TT 69: Other Low Temperature Topics: Cold Atomic Gases

TT 69.3: Talk

Wednesday, March 18, 2015, 15:30–15:45, A 053

Many-Body Anderson Localization of BECs in the Bose-Hubbard Model — •Roman Katzer1, Cord Müller2, and Johann Kroha11Universität Bonn — 2Université de Nice, France

We have developed the transport theory for a Bose gas in the disordered Bose-Hubbard model in the regime of strong interactions, i.e. in the vicinity of the Mott lobes of vanishing Bose-Einstein condensate (BEC) amplitude. In contrast to previous approaches, we consider the Bose glass not as a state with vanishing averaged BEC amplitude with finite compressibility, but as the phase with finite average BEC amplitude but vanishing superfluid transport due to many-body Anderson localization of the interacting BEC wave functions and their many-body excitations. The theory is based on a calculation of the local many-body ground and excited states within a stochastic mean-field theory, treating the on-site Hubbard interaction exactly by diagonalizing the local part of the Bose-Hubbard Hamitonian in Fock space.

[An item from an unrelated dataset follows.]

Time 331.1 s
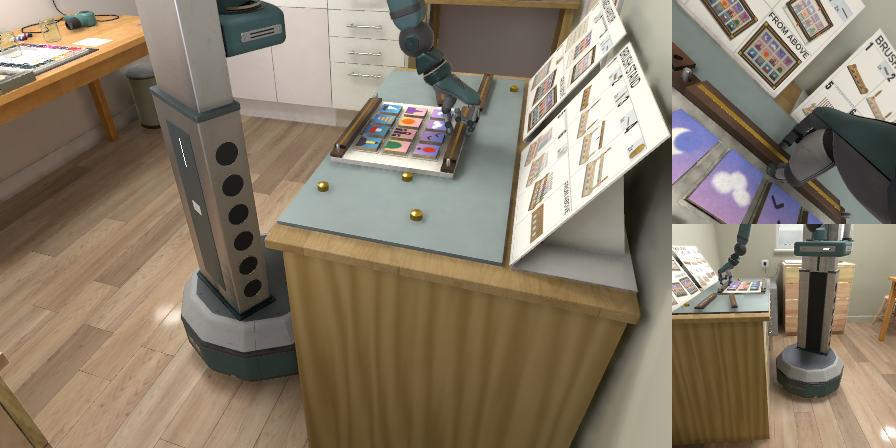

Non-local effects of the interaction are neglected, analogous to Dynamical Mean-Field Theory. The transport theory for these hopping many-body states, including quantum interference processes ("Cooperons") is formulated as a generalization of the self-consistent theory of Anderson localization. The theory describes semiquantitatively the Mott localized phase ("Mott lobes"), the superfluid phase and the Bose glass phase as well as the respective phase transitions. In particular, the theory obeys the theorem of inclusions which states that in a disordered system there is no direct transition from the Mott phase to the superfluid phase.